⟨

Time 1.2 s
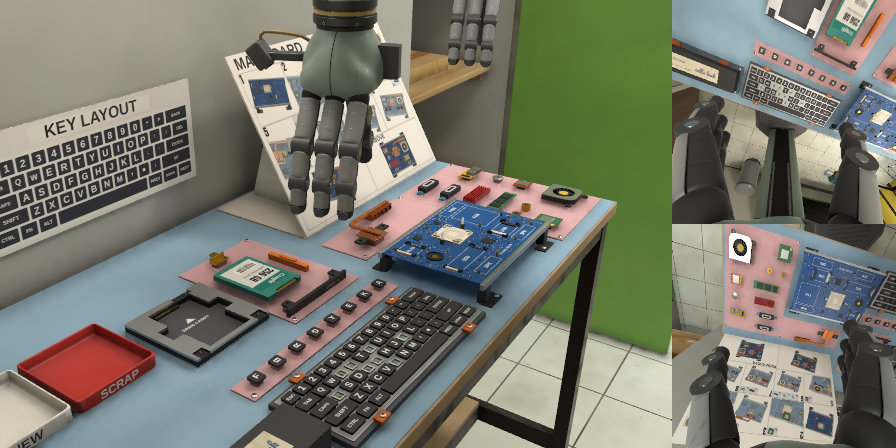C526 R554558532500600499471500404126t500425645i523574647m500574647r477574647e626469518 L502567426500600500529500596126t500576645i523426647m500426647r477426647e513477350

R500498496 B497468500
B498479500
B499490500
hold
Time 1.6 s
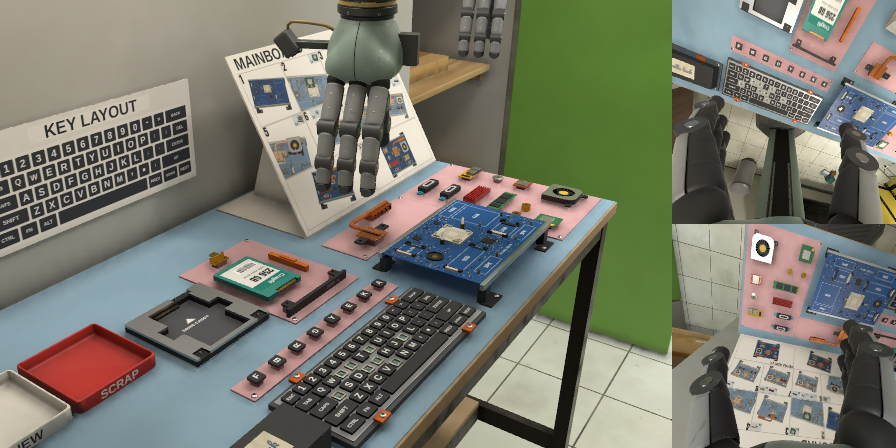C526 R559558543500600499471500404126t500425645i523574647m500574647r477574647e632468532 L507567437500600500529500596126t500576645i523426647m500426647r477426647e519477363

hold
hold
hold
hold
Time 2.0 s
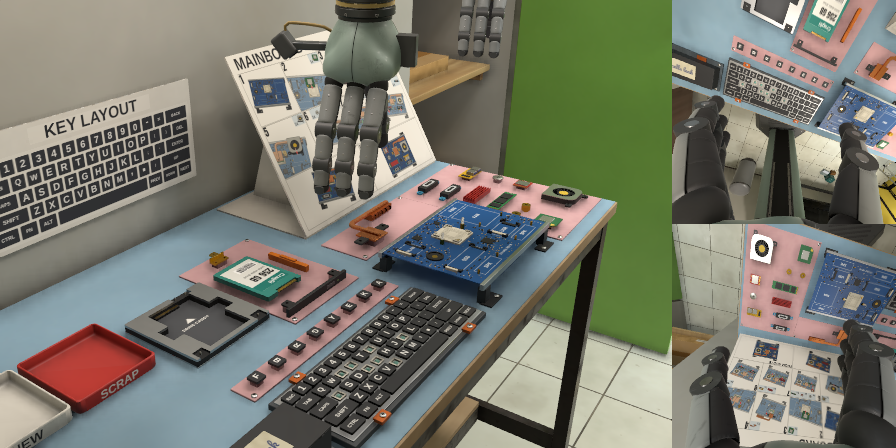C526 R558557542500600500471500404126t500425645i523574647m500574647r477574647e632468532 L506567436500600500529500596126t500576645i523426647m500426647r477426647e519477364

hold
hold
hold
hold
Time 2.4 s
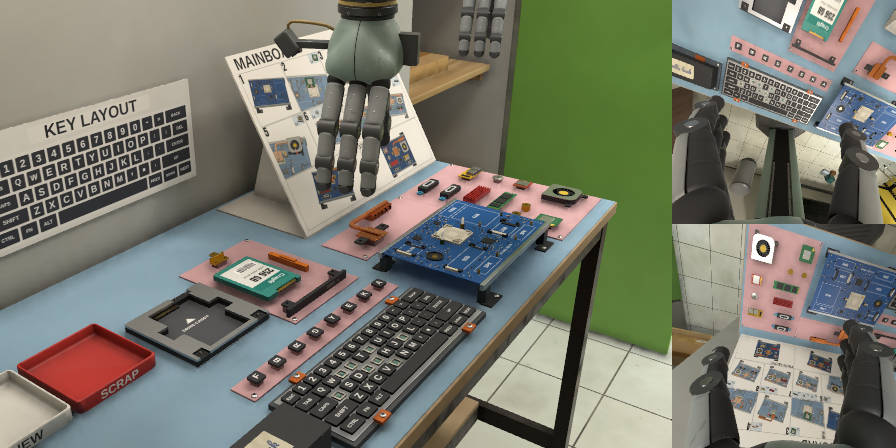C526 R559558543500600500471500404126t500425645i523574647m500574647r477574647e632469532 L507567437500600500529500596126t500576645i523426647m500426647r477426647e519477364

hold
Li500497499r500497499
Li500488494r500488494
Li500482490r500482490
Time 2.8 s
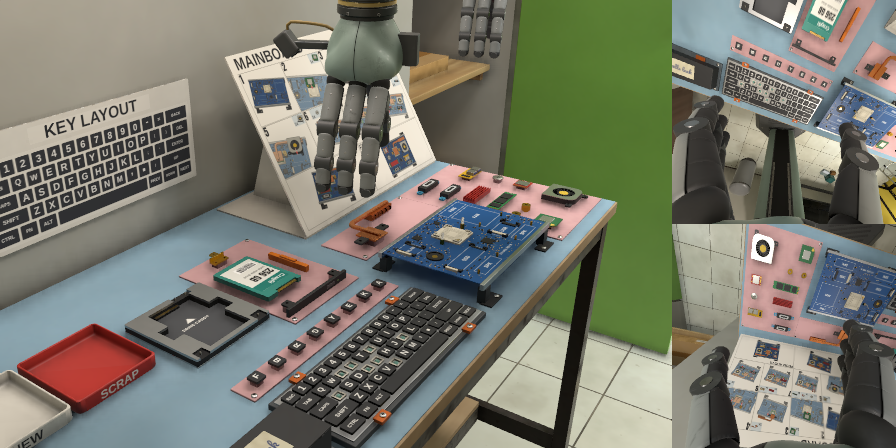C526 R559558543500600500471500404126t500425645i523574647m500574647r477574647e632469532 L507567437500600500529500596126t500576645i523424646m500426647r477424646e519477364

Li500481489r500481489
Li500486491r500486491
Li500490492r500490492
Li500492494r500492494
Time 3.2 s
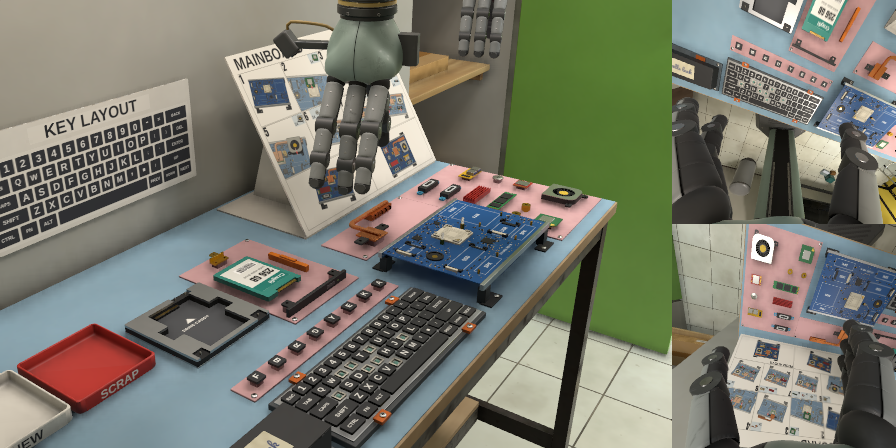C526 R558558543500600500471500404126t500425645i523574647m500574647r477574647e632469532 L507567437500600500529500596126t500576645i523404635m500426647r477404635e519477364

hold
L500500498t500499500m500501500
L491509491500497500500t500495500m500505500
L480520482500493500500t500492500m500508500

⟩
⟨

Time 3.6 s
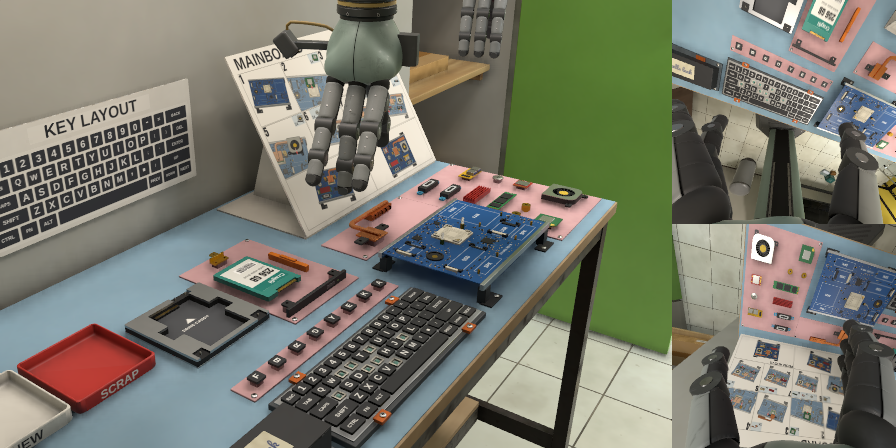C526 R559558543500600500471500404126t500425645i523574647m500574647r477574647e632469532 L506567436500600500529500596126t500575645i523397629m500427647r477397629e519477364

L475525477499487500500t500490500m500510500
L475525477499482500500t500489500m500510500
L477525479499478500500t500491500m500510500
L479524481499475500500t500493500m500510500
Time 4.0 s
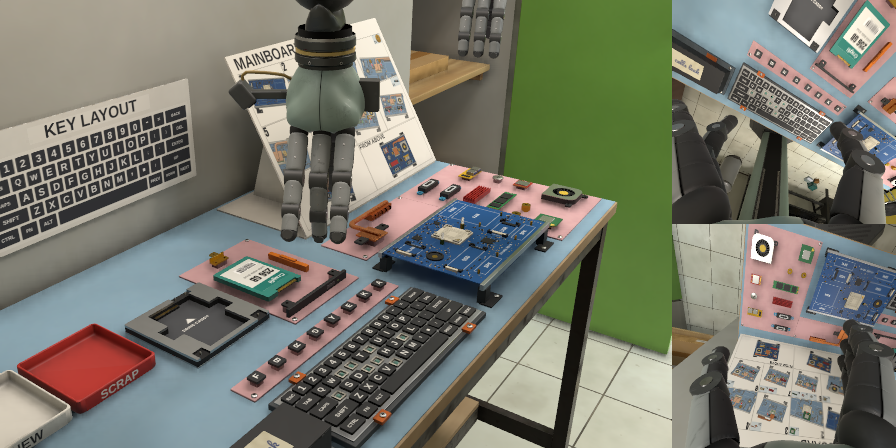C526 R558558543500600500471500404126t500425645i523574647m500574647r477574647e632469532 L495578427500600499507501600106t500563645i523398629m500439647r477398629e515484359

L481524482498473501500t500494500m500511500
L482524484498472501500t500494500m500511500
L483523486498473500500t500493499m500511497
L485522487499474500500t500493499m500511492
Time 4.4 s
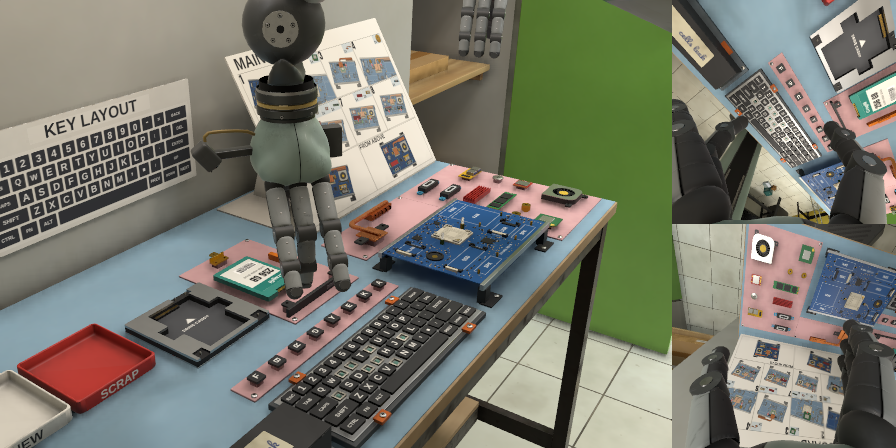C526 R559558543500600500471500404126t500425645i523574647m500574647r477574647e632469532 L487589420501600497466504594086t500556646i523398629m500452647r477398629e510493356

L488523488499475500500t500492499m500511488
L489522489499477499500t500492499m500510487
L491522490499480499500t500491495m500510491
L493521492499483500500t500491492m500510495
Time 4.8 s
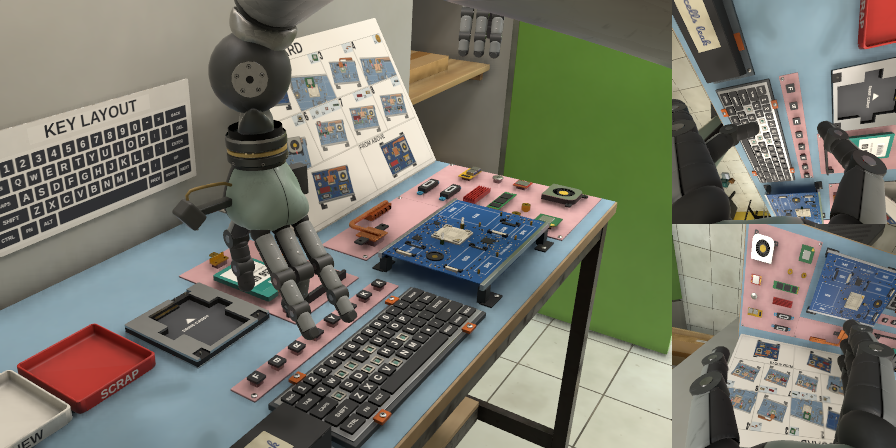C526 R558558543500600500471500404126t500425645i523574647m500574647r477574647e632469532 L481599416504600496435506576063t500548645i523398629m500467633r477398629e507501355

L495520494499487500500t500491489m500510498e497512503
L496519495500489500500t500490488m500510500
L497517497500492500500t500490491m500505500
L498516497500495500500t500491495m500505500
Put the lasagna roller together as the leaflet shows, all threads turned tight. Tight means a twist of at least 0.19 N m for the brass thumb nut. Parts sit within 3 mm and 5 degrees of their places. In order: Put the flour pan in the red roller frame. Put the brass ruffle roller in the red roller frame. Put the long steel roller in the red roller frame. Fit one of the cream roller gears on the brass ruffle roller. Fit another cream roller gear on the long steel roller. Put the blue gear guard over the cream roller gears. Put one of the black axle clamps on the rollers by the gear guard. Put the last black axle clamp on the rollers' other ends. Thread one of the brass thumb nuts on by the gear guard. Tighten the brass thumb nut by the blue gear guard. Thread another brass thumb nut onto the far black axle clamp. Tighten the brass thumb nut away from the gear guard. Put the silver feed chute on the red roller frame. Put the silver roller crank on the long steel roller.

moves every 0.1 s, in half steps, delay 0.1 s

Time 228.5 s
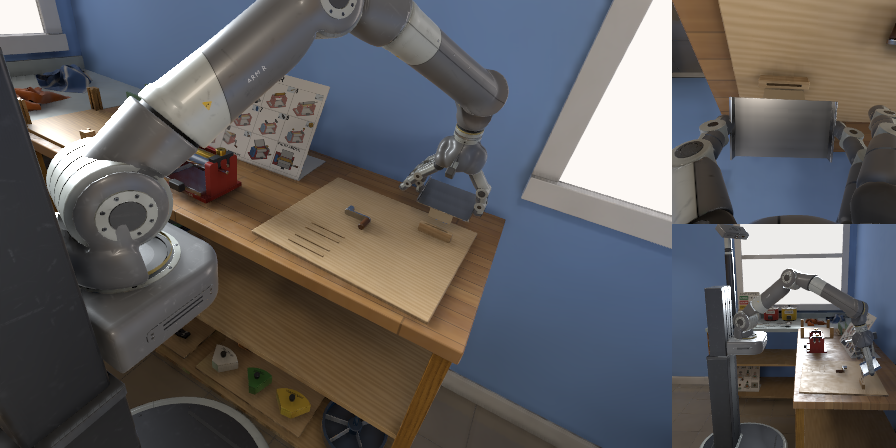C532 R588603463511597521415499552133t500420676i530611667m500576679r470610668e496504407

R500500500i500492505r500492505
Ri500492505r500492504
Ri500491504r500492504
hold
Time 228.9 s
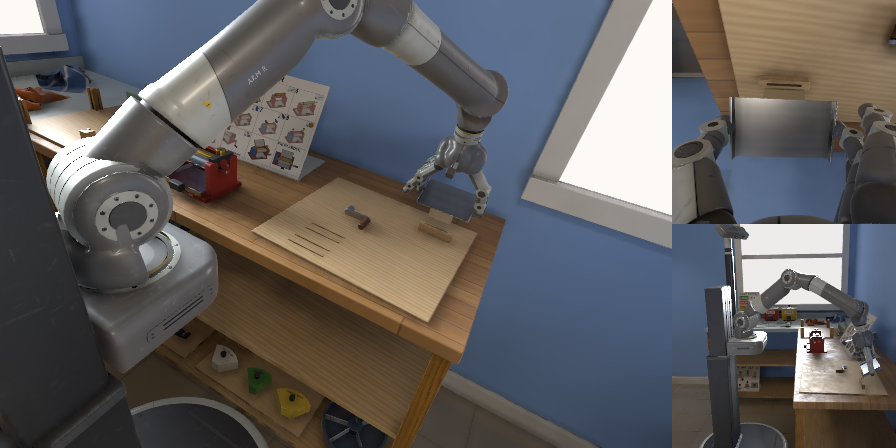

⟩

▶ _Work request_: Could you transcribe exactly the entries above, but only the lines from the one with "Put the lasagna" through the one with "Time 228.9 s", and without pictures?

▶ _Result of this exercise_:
Put the lasagna roller together as the leaflet shows, all threads turned tight. Tight means a twist of at least 0.19 N m for the brass thumb nut. Parts sit within 3 mm and 5 degrees of their places. In order: Put the flour pan in the red roller frame. Put the brass ruffle roller in the red roller frame. Put the long steel roller in the red roller frame. Fit one of the cream roller gears on the brass ruffle roller. Fit another cream roller gear on the long steel roller. Put the blue gear guard over the cream roller gears. Put one of the black axle clamps on the rollers by the gear guard. Put the last black axle clamp on the rollers' other ends. Thread one of the brass thumb nuts on by the gear guard. Tighten the brass thumb nut by the blue gear guard. Thread another brass thumb nut onto the far black axle clamp. Tighten the brass thumb nut away from the gear guard. Put the silver feed chute on the red roller frame. Put the silver roller crank on the long steel roller.

moves every 0.1 s, in half steps, delay 0.1 s

Time 228.5 s
C532 R588603463511597521415499552133t500420676i530611667m500576679r470610668e496504407

R500500500i500492505r500492505
Ri500492505r500492504
Ri500491504r500492504
hold
Time 228.9 s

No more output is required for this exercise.